Risks Worth Knowing About
Most complications from pubic hair removal are minor: skin abrasion, ingrown hairs, folliculitis, and contact irritation. In survey data, about 5% of people who regularly remove pubic hair reported experiencing an actual infection at some point. More serious but rarer complications include vulvar irritation and spread of viral skin infections like molluscum contagiosum, which can take hold when the skin barrier is broken.
The risk profile changes by method. Shaving carries the highest rate of ingrown hairs and micro-cuts. Waxing can cause burns and removes a layer of skin cells, leaving the area temporarily more vulnerable. Laser and IPL carry a small risk of burns or pigmentation changes, especially on darker skin tones or if settings are too high. Sugaring has the lowest complication profile overall because it doesn’t adhere to skin and uses no heat.
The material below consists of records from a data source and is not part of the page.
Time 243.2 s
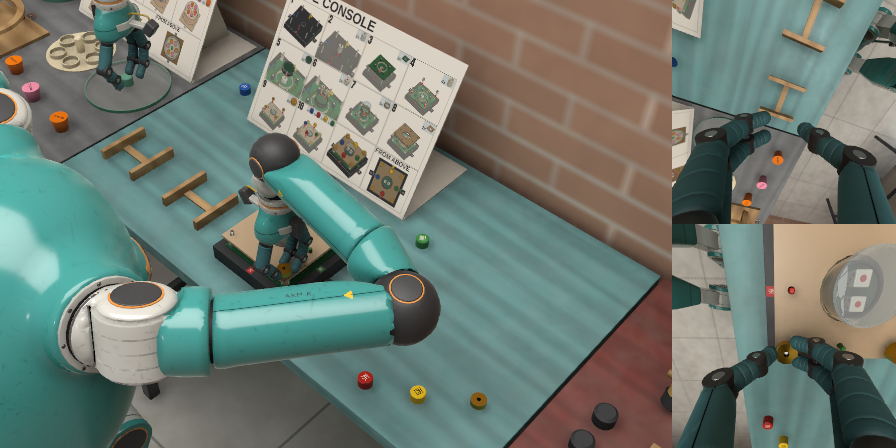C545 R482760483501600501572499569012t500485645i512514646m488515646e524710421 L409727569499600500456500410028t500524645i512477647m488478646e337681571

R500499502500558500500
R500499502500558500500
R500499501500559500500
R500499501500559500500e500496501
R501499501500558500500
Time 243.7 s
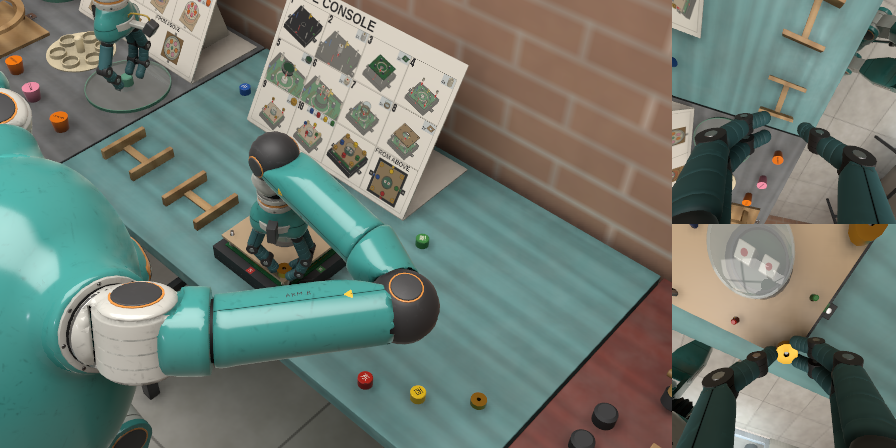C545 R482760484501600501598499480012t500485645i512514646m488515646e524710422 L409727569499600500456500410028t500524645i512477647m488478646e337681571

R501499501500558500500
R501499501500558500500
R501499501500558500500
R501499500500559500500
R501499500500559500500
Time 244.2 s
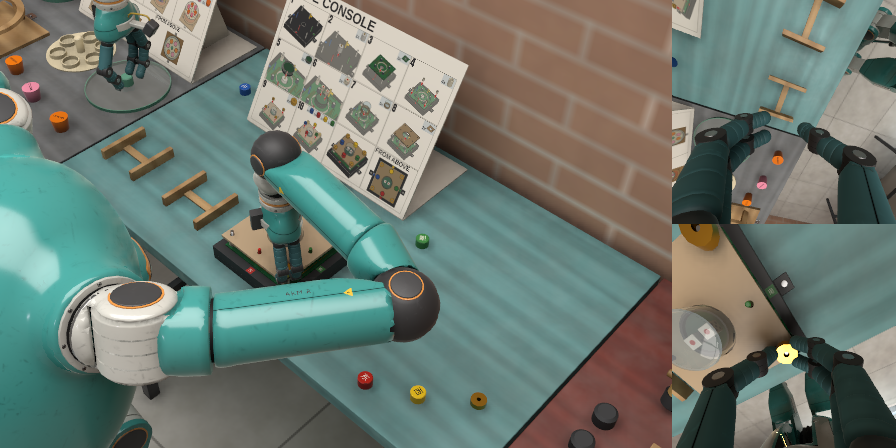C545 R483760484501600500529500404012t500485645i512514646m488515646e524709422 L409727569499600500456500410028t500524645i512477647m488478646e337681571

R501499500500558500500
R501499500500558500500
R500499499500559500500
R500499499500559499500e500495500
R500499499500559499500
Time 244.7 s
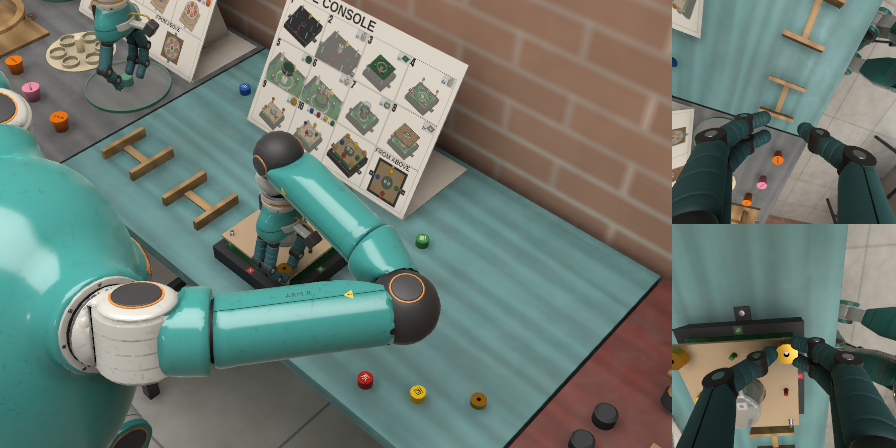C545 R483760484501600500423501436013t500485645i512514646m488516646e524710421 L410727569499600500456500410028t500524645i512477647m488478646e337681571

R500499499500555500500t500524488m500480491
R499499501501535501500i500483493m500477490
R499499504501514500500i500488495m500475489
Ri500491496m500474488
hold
Choosing Based on Your Priorities
- Lowest cost: Shaving, followed by at-home IPL over time
- Longest-lasting results: Professional laser, then at-home IPL
- Least irritation: Sugaring for temporary removal, laser for long-term
- Most convenient: Shaving for speed, at-home IPL for set-and-forget maintenance
- Best for sensitive skin: Sugaring over waxing, laser over repeated shaving
If you can afford the upfront cost, professional laser offers the best long-term value and the least ongoing skin irritation. If you prefer a lower-commitment approach, sugaring gives you waxing-level results with less trauma to the skin. Shaving works in a pinch but creates the most problems with regular use. At-home IPL devices sit in a practical middle ground: more effective than shaving, less expensive than professional laser, and usable on your own schedule.